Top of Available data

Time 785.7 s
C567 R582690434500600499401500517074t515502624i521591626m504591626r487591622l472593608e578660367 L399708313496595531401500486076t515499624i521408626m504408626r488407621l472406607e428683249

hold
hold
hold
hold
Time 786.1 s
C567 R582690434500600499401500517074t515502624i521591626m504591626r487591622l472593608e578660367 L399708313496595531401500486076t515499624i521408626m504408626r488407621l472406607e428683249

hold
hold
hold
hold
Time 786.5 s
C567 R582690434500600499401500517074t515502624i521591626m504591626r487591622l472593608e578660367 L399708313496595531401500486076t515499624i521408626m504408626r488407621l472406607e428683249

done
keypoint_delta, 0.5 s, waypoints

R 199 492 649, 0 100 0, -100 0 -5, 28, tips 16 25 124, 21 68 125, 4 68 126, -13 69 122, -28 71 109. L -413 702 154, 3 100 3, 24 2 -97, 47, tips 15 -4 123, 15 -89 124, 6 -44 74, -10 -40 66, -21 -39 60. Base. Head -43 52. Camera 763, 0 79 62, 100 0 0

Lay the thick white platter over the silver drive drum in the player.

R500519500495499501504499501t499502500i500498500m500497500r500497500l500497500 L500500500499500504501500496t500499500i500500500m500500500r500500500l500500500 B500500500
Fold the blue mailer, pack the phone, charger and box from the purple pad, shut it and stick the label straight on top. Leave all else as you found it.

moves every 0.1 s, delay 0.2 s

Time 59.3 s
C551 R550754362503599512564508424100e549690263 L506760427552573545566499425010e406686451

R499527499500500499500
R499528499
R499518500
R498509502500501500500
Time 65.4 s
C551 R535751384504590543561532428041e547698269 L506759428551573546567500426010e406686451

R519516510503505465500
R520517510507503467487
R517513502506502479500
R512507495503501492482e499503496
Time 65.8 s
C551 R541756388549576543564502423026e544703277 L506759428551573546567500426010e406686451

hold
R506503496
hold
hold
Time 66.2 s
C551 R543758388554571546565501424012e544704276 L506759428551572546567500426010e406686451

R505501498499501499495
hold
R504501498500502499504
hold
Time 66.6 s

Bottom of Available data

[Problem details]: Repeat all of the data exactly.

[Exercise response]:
Time 785.7 s
C567 R582690434500600499401500517074t515502624i521591626m504591626r487591622l472593608e578660367 L399708313496595531401500486076t515499624i521408626m504408626r488407621l472406607e428683249

hold
hold
hold
hold
Time 786.1 s
C567 R582690434500600499401500517074t515502624i521591626m504591626r487591622l472593608e578660367 L399708313496595531401500486076t515499624i521408626m504408626r488407621l472406607e428683249

hold
hold
hold
hold
Time 786.5 s
C567 R582690434500600499401500517074t515502624i521591626m504591626r487591622l472593608e578660367 L399708313496595531401500486076t515499624i521408626m504408626r488407621l472406607e428683249

done
keypoint_delta, 0.5 s, waypoints

R 199 492 649, 0 100 0, -100 0 -5, 28, tips 16 25 124, 21 68 125, 4 68 126, -13 69 122, -28 71 109. L -413 702 154, 3 100 3, 24 2 -97, 47, tips 15 -4 123, 15 -89 124, 6 -44 74, -10 -40 66, -21 -39 60. Base. Head -43 52. Camera 763, 0 79 62, 100 0 0

Lay the thick white platter over the silver drive drum in the player.

R500519500495499501504499501t499502500i500498500m500497500r500497500l500497500 L500500500499500504501500496t500499500i500500500m500500500r500500500l500500500 B500500500
Fold the blue mailer, pack the phone, charger and box from the purple pad, shut it and stick the label straight on top. Leave all else as you found it.

moves every 0.1 s, delay 0.2 s

Time 59.3 s
C551 R550754362503599512564508424100e549690263 L506760427552573545566499425010e406686451

R499527499500500499500
R499528499
R499518500
R498509502500501500500
Time 65.4 s
C551 R535751384504590543561532428041e547698269 L506759428551573546567500426010e406686451

R519516510503505465500
R520517510507503467487
R517513502506502479500
R512507495503501492482e499503496
Time 65.8 s
C551 R541756388549576543564502423026e544703277 L506759428551573546567500426010e406686451

hold
R506503496
hold
hold
Time 66.2 s
C551 R543758388554571546565501424012e544704276 L506759428551572546567500426010e406686451

R505501498499501499495
hold
R504501498500502499504
hold
Time 66.6 s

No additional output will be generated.